In Japan, ninjas were mostly associated with spying, not assassination. When they slunk across borders they tended to turn into deadlier assassins, starting with the James Bond film You Only Live Twice in the 1960s, on through Hong Kong movies like the eye-popping Five Elements Ninjas in 1982, and up to the ninja society of the Hand, which was invented by Frank Miller in the 1980s and shows up in the recent Netflix Daredevil series.

Ninjas reached their height of Western popularity in the 1980s, when Japan’s economic rise led to both global resentment and envy. Ninjutsu martial arts schools training purportedly based on ninja techniques became popular in the US. I remember kids at my school excitedly debating the virtues of nunchucks and shuriken. Film representations of ninjas reflected Western anxieties about Japan; inscrutable, deadly, and ubiquitous.

Kate is ambivalent about its enthusiastically infiltrated and impure genre roots. The character herself is fluent in Japanese; as with many a mighty whitey before her, part of her cool and her mystique is the ease with which she can navigate in and blend into a foreign culture. And Ani, the moral center of the movie, has a Japanese mother and white father. Kate, in protecting her, is in part protecting and defending the film itself, with its mix of Japanese and white characters and tropes.

At the same time, though, the ultimate villains in the film are collaborating to extend white influence among the Japanese criminal gangs of the Yakuza.

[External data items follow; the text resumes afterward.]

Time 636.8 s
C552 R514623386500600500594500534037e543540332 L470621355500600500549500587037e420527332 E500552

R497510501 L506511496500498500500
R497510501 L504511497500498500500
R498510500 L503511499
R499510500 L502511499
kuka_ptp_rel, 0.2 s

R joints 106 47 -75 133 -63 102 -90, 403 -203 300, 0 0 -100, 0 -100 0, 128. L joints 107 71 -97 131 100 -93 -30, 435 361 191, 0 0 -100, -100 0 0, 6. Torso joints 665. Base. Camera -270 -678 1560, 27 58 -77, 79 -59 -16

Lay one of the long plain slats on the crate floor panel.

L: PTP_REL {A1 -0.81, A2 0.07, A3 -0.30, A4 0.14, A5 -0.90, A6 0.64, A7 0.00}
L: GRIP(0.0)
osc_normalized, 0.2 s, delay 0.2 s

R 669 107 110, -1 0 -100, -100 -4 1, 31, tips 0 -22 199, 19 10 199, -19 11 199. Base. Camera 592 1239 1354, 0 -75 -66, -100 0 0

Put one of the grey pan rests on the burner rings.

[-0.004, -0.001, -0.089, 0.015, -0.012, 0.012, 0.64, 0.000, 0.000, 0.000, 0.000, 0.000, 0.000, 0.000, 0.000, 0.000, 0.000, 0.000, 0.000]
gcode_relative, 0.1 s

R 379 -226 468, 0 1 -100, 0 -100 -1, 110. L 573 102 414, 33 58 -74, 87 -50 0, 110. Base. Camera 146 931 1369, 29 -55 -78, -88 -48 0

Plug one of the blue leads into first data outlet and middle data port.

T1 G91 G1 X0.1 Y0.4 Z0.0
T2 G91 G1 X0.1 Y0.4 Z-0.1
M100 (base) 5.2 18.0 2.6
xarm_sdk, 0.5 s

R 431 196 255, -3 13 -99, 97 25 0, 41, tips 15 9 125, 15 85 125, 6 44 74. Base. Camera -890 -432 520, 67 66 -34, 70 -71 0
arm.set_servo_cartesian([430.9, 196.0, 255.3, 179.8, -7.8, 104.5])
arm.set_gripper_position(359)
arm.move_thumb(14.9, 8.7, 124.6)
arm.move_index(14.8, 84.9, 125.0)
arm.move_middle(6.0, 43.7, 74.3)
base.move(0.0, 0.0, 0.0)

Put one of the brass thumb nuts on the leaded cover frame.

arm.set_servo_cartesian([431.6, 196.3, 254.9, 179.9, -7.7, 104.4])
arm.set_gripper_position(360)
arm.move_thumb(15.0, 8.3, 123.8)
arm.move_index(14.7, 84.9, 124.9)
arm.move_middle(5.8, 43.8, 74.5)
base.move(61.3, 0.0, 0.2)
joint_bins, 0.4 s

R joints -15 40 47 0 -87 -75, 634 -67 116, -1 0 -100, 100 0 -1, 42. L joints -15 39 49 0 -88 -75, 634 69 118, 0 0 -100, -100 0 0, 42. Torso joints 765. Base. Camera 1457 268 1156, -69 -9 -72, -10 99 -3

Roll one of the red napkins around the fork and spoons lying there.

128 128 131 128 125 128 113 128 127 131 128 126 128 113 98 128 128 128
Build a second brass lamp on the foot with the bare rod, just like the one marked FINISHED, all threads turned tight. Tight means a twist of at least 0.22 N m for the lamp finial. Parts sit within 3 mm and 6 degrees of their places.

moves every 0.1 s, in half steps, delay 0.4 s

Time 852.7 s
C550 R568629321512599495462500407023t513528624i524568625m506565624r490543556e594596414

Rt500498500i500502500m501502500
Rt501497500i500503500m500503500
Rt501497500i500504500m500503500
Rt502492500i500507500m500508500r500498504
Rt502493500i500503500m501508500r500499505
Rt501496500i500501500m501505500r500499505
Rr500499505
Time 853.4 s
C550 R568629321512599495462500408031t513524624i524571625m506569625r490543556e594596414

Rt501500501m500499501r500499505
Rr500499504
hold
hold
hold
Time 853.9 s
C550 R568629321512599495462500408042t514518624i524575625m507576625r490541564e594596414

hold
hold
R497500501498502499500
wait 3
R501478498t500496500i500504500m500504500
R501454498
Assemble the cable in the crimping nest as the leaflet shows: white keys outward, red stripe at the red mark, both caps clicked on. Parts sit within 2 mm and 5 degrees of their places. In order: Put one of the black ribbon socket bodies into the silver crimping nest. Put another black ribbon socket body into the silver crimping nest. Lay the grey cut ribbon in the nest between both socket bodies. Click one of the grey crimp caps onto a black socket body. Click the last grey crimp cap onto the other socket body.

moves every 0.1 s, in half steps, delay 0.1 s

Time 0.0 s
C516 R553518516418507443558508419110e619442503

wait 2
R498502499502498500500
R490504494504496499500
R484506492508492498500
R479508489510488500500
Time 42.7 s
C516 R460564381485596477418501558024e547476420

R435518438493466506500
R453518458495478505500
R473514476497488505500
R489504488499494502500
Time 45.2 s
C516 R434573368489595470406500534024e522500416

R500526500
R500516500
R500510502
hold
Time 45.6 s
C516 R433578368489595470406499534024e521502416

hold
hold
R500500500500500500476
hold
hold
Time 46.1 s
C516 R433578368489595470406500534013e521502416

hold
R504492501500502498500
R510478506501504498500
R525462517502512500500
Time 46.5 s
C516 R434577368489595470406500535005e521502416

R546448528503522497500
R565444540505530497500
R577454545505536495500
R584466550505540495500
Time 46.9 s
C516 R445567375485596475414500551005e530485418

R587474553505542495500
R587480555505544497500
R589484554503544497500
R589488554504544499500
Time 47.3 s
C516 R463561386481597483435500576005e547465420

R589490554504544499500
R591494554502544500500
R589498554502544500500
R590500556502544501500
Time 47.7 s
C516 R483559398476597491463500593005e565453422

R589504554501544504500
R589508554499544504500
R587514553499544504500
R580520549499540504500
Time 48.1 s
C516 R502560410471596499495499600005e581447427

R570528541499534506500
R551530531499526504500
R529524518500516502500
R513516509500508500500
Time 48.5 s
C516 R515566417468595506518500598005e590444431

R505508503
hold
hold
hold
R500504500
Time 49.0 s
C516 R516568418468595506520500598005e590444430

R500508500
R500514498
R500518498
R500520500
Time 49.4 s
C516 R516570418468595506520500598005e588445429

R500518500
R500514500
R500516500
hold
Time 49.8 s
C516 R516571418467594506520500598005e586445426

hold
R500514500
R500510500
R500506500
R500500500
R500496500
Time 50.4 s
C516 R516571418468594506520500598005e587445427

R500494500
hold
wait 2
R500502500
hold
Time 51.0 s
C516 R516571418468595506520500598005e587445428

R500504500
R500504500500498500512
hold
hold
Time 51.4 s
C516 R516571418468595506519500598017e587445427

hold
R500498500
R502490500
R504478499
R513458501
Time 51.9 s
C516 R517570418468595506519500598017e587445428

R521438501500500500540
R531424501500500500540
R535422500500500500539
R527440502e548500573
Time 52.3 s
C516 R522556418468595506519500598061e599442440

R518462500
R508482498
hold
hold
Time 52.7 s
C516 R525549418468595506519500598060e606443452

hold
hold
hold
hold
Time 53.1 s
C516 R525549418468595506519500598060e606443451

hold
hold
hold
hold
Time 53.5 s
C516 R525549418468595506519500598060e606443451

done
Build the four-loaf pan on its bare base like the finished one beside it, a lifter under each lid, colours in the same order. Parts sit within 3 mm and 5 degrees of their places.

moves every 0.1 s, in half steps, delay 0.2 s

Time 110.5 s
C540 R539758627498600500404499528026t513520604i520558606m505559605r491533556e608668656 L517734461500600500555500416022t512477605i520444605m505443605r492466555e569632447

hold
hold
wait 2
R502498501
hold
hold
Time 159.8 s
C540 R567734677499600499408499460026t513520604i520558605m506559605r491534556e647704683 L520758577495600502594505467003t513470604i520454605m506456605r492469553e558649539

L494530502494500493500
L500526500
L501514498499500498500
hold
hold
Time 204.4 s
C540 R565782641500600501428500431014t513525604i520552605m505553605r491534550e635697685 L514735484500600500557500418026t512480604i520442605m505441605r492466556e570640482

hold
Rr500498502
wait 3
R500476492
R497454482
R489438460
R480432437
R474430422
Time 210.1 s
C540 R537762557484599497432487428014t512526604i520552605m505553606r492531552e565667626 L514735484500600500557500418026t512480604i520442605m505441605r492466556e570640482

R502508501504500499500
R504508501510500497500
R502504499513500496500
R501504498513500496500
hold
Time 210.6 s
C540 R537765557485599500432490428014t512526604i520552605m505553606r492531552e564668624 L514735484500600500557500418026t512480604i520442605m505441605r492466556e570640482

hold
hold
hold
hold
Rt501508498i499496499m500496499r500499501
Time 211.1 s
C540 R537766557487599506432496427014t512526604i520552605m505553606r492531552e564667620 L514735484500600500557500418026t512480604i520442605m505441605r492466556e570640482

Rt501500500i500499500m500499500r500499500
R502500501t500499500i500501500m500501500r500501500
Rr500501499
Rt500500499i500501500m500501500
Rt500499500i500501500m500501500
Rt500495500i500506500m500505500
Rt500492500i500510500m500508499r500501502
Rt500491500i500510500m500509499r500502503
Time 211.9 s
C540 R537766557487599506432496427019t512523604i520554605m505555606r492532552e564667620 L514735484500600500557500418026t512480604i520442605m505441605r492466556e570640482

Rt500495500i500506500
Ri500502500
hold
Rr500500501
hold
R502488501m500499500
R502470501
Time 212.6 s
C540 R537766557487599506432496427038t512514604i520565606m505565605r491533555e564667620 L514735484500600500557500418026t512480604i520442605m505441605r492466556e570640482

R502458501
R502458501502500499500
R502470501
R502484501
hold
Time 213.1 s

That’s presented as undermining Japanese honor and tradition embodied in the Japanese leader—but also embodied in Kate herself, who fights against impossible odds even as she faces death.

Kate makes a white woman the true icon of Japanese honor, even as it relies on the amazing talents of roomfuls of Asian stuntpeople. Part of what’s happening here is cultural appropriation. But part of what’s happening is simply the re-remixing of pulp genres and pulp that all went global decades ago. Kurosawa’s Seven Samurai, influenced by the Hollywood Westerns of American occupiers, became themselves the blueprint for Hollywood Westerns like The Magnificent Seven in the 1960s. All of this established the mixed East-West genre bricolage that eventually led to space cowboy Han Solo teaming up with space samurai Obi Wan Kenobi—who also looks like a space superhero.

The fact that superheroes, from space or the MCU, have conquered global cinema screens isn’t a surprise; it’s in thegenre’s spirit. Superheroes are empowerment fantasies. They’re stories about acquiring supreme physical and magical skills that allow heroes to conquer all foes. The whole point of Captain America and Iron Man and Dr. Strange is that they’re the most awesome forces for good in the universe. Everyone’s meant to cheer them on and/or want to be them.

By the same token, ninjas are supposed to be unbeatable and uncontainable; there’s no door or security which can protect against them. Like shadows, they slide into James Bond, into Wolverine, into China, into superheroes and fictions near and far. You can’t keep them out.

The ubiquity of mighty whitey stories is one way in which American culture can be racist and imperialist. Another way is by assuming that America’s the only culture with global influence, or the only one whose stories are overrunning the earth, via force or stealth. Kate leaves a wake of carnage behind her. But even she can’t escape the ninja.